Daí surgem algumas dúvidas, pois em se casando, o patrimônio passará a ser do outro também? Quais medidas devem ser tomadas?

Apenas de forma introdutória, para melhor compreensão deve se ter em mente que em nosso ordenamento jurídico existem quatro regimes de casamento, quais sejam:

  • Regime de comunhão parcial de bens, onde todos os bens adquiridos após a data do casamento serão comuns ao casal.
  • Comunhão universal de bens, onde todos os bens atuais e futuros de ambos os cônjuges serão comuns ao casal.
  • Separação total de bens, onde todos os bens atuais e futuros de ambos os cônjuges permanecerão sempre de propriedade individual de cada um.
  • Participação final nos aquestos, onde os bens que os cônjuges possuíam antes do casamento e aqueles que adquiriram após, permanecem próprios de cada um, como se fosse uma separação total de bens. Porém, se houver a dissolução do casamento (divórcio ou óbito), os bens que foram adquiridos na constância do casamento serão partilhados em comum.

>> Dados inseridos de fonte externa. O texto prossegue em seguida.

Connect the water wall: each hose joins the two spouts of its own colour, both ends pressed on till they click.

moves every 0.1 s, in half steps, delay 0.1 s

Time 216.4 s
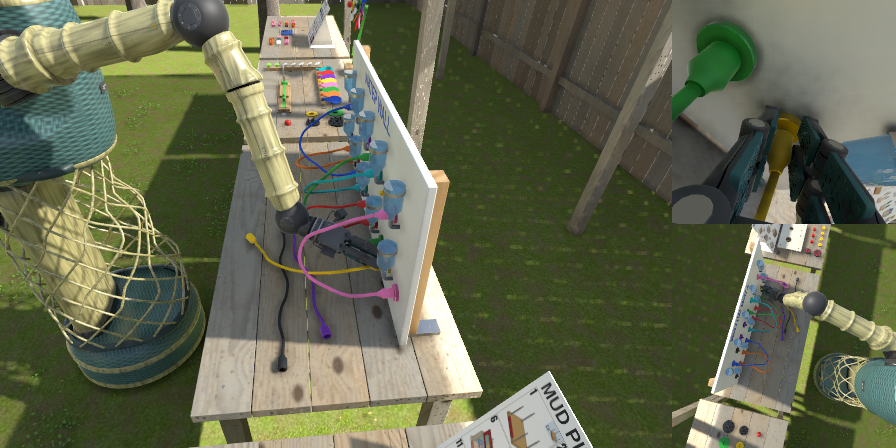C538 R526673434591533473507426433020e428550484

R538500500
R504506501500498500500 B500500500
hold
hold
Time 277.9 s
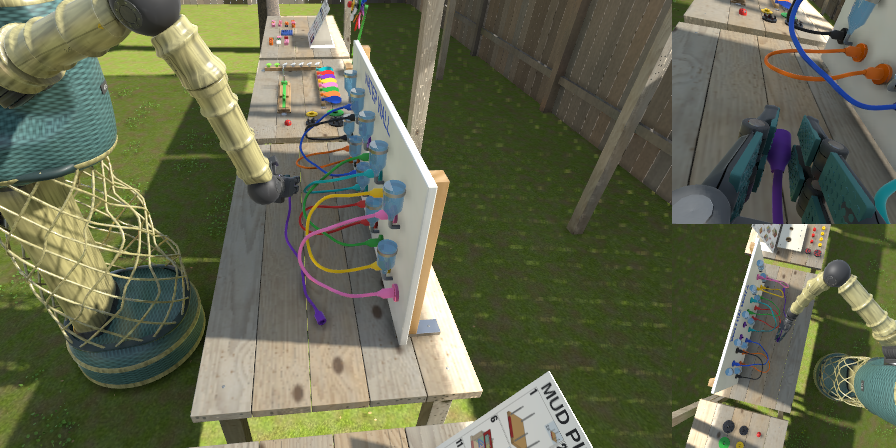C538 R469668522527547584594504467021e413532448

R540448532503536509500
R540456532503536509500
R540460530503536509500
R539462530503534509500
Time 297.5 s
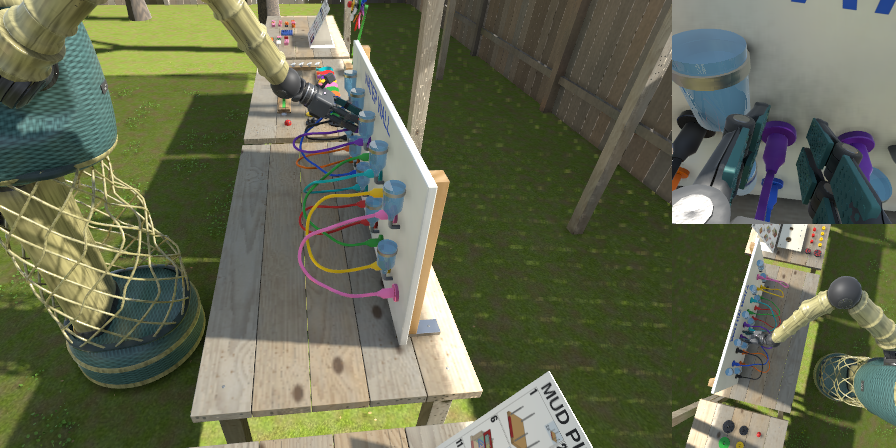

São estes os regimes instituídos pelo Código Civil, sendo que para a validade dos três últimos regimes é necessário a realização de um Pacto Antenupcial.

Todavia, o que a maioria das pessoas não sabe é que o Pacto Antenupcial pode prever regras específicas para o casamento, as quais podem ser utilizadas como ferramenta de proteção ao patrimônio entre os cônjuges.

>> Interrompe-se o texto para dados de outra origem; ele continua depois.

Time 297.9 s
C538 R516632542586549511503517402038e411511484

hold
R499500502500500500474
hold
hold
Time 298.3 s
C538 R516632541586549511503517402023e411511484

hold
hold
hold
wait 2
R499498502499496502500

O Pacto antenupcial é um contrato formal e solene celebrado entre os noivos, no qual, em momento anterior ao casamento, as partes regulamentam as questões patrimoniais deste, como a escolha do regime de bens que vigorará entre eles durante o matrimônio – caso não optem pelo regime de comunhão parcial de bens – e quaisquer outras questões, como doações, ou gravação de bens com cláusula de incomunicabilidade, caso optem pelo regime de comunhão universal de bens.

O Pacto pode ser conceituado ainda como a denominação dada, em sentido geral, a toda convenção promovida pelos nubentes, anteriormente ao casamento, para estabelecer o regime matrimonial de bens, ou para regular, como bem o entenderem, respeitadas as regras legais, as relações econômicas entre eles, após o casamento.

Neste contrato também é possível que os noivos estipulem regras próprias quanto aos bens, diferentes dos quatro regimes de bens definidos no código, assim como, estipular deveres e direitos para cada um.

Este contrato deverá ser realizado por meio de escritura pública e após o casamento a escritura do pacto antenupcial deve ser averbada no registro de imóveis dando assim publicidade ao ato.

Com a possibilidade de estipulação de regras específicas sobre o patrimônio, o Pacto Antenupcial oferece segurança aos nubentes, visto que a questão da propriedade e da administração dos bens fica resolvida antes do casamento, evitando brigas e problemas futuros sobre a relação patrimonial.

Além disso, em razão da determinação do artigo 1639 do Código Civil, os nubentes poderão escolher e até mesmo criar novas determinações de acordo com o regime de bens melhor indicado ou até mesmo estabelecer cláusulas inéditas desde que não arranhem a ordem pública.

Portanto, caso possua algum receio quanto a confusão patrimonial após o casamento, antes da celebração é primordial que consulte um advogado e redija um Pacto Antenupcial com todas os termos que serão regidos no casamento, em especial quanto a divisão do patrimônio do casal.